The big thing to remember with our rules is that we had been together for more than 10 years before creating them.  If you are single or starting a relationship then the rules will likely be vastly different.  Maybe it is reasonable to expect her to kneel on day one.  Maybe it is not.

Do not let rules become the reason you break up with someone who is amazing, they are a living document and should evolve with your knowledge of D/s and with your relationship.

BDSM or Abuse?

50 Shades of Grey has created the expected waves and opened up the way for psychiatrists around the world to come out shooting comments about how things like handcuffs and spankings are abusive.  On the surface I have to agree with them, if I walked into a room and saw a person chained to a radiator while another person was standing over them with a wood staff I would likely tackle the staff holder and try to “save” the individual chained to the radiator.

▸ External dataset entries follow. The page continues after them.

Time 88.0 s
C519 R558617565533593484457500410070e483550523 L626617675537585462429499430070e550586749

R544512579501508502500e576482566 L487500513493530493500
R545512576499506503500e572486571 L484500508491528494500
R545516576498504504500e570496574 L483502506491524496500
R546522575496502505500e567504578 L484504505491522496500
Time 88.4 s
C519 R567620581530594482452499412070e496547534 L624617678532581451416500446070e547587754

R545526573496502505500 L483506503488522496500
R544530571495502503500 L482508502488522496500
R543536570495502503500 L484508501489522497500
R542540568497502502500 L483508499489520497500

It is hard, at a glance, to identify that this is a scene in which both partners are deriving pleasure.  They setup rules ahead of time, they discussed what was going to happen, and they act out an experience.  For many people it might be “wrong” but it is possible to do something like this without abusing anyone.

Thewillingsubmissive posted this story which got me thinking.  I agree with several of the items in Dr. Grossman’s article:

  • I think the movie presents Christian Grey as a man trying to deal with his childhood abuse through a string of D/s relationships.
  • I think the idea that someone who has never had sex can go from 0 to a live-in D/s relationship as she graduates from college is… foolish.  She needs to get out and discover who she is before making the choice to submit to someone.
  • I think that parents should talk to their children about everything.  Sex, violence, religion, food, exercise, and well… life in general.  We scope and mold our children and as parents it is important to pass along the right parts of us.  Hopefully that is the part that says “We believe in this; but it is important for you to understand why other people believe differently and to accept those who feel differently.”  Do I care of my children grown up to be in a D/s relationship (Well… OK, I don’t really want to think about my kids in ANY relationship) but they might be gay, they might become very religious, they might live a long life alone, whatever they pick I just want them to be safe, happy, and do their best.  Maybe not too safe… after all, they should try things like skydiving, rock climbing, kayaking and bear wrestling.

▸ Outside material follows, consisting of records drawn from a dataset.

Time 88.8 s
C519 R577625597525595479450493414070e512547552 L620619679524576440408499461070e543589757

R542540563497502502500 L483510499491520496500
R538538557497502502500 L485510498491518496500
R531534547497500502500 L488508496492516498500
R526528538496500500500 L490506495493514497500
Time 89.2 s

In the end, you cannot judge a culture by their cover, as is the case of the BDSM community and 50 Shades of Grey.  I think this article does an excellent job of explaining the difference between abuse and BDSM.

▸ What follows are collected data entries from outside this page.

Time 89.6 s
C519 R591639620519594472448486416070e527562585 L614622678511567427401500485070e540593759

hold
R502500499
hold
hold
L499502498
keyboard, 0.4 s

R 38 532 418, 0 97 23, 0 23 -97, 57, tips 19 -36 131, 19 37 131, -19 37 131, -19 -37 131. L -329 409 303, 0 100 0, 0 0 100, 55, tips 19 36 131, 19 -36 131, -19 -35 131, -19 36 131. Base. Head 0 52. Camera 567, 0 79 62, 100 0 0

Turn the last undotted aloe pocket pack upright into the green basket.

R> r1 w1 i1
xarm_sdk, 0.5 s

In the end, if two people agree on something, no one is being psychologically or physically taken advantage of, friends are not concerned, and in general the relationship is safe, then it is probably not abuse.  I am not saying that BDSM people cannot abuse people.  Every culture does be it Amish, gay, straight, conservative, or snake handler…

Being an individual who takes pleasure from giving or receiving pain does not make you an abuser or that of the abused victim.  It does however put you at a higher risk if you are looking to receive pain.  We have to be careful to create that safe environment and ensure that the person(s) we are participating with are on the same page as we are.

My thought is that a person practicing safe sex, no matter what type of sex that is will develop the skills to identify the type of person they want to spend their time with.  If something seems off, it probably is!

Stay safe and remember that abuse is not OK, EVER.